We're running Aurora PostgreSQL 15.12, which includes the fix mentioned in the r...

We're running Aurora PostgreSQL 15.12, which includes the fix mentioned in the release notes. Looking at this comment and the AWS documentation, I think there's an important distinction to make about what was actually fixed in Aurora PostgreSQL 15.12.4. Based on our experience and analysis, we believe AWS's fix primarily focused on data protection rather than eliminating the race condition itself.

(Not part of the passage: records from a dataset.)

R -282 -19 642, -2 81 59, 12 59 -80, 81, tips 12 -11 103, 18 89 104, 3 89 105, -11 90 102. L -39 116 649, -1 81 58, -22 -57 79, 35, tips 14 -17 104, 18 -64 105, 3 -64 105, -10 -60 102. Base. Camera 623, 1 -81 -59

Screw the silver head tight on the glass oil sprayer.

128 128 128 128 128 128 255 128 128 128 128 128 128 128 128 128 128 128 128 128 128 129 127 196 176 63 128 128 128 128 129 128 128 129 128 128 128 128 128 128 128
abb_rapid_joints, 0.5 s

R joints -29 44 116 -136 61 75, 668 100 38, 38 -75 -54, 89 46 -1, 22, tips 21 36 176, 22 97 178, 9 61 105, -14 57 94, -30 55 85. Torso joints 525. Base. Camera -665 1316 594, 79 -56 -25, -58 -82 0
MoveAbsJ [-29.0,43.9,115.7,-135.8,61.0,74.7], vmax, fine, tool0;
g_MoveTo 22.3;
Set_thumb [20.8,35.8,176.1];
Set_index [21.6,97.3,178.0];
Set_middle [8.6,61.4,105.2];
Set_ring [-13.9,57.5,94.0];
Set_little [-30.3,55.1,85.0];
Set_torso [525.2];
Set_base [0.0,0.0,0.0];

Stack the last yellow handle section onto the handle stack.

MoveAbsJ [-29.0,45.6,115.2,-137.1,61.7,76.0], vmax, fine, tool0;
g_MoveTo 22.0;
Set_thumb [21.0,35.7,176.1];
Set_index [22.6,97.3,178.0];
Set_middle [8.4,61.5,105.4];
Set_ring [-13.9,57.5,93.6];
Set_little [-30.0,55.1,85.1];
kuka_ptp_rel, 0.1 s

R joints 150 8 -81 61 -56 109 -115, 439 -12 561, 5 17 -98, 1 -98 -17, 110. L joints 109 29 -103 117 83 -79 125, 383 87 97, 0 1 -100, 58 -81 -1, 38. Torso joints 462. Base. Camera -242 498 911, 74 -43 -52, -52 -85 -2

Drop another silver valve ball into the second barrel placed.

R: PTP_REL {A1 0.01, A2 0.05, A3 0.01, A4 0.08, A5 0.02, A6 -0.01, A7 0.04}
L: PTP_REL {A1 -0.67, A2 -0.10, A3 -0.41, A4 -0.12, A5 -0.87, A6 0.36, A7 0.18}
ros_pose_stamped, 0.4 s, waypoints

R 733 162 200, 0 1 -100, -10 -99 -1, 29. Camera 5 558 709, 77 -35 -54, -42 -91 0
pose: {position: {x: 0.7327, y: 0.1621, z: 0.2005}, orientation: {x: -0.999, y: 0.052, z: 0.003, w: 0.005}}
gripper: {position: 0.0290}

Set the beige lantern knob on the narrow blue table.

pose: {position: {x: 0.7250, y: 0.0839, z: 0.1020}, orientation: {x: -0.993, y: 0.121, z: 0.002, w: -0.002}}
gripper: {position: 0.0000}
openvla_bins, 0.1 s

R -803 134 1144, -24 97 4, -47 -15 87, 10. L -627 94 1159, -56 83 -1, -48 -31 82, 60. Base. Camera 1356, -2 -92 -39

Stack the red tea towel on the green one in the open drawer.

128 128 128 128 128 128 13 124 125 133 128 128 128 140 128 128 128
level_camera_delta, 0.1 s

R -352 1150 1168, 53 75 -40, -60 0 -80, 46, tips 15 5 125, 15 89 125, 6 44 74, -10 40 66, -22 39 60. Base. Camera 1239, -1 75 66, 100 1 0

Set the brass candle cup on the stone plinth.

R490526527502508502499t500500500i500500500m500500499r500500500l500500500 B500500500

Here's what we think is happening: Before the fix (pre-15.12.4):

1. Failover starts

2. Both instances accept and process writes simultaneously

3. Failover eventually completes after the writer steps down

4. Result: Potential data consistency issues ???

After the fix (15.12.4+):

1. Failover starts

2. If the old writer doesn't demote before the new writer is promoted, the storage layer now detects this and rejects write requests

3. Both instances restart/crash

4. Failover fails or requires manual intervention

The underlying race condition between writer demotion and reader promotion still exists - AWS just added a safety mechanism at the storage layer to prevent the dangerous scenario of two writers operating simultaneously. They essentially converted a data inconsistency risk into an availability issue. This would explain why we're still seeing failover failures on 15.12 - the race condition wasn't eliminated, just made safer.

The comment in the release notes about "fixed a race condition where an old writer instance may not step down" is somewhat misleading - it's more accurate to say they "mitigated the consequences of the race condition" by having the storage layer reject writes when it detects the problematic state and that is probably why AWS Support did not point us to this release when we raised the issue.